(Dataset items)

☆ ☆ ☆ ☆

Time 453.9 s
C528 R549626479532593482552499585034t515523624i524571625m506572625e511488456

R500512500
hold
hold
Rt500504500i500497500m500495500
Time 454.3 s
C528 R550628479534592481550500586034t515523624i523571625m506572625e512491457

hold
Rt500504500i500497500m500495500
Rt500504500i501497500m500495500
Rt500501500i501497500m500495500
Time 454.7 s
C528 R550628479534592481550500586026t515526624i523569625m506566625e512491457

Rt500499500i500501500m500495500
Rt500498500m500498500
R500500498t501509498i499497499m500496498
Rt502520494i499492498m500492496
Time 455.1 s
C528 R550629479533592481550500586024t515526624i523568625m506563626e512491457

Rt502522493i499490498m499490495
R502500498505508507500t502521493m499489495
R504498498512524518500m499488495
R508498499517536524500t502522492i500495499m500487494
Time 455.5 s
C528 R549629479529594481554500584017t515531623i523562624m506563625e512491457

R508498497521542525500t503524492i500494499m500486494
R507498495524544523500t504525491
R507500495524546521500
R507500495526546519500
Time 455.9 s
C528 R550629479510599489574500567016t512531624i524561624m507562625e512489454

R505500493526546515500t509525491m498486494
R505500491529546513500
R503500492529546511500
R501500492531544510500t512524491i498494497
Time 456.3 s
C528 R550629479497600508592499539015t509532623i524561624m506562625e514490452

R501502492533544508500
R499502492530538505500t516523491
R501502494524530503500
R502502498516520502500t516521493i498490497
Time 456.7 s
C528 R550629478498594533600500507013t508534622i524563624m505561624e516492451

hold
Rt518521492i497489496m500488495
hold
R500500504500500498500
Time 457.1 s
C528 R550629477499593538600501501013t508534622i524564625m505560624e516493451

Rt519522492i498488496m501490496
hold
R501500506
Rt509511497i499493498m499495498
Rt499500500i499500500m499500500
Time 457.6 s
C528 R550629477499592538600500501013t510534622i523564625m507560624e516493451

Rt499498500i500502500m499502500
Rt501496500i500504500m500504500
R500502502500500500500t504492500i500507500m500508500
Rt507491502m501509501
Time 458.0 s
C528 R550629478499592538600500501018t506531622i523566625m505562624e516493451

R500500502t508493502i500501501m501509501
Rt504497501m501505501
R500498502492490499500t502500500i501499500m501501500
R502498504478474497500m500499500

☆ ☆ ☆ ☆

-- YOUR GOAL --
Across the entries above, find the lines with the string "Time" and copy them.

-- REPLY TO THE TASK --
Time 453.9 s
Time 454.3 s
Time 454.7 s
Time 455.1 s
Time 455.5 s
Time 455.9 s
Time 456.3 s
Time 456.7 s
Time 457.1 s
Time 457.6 s
Time 458.0 s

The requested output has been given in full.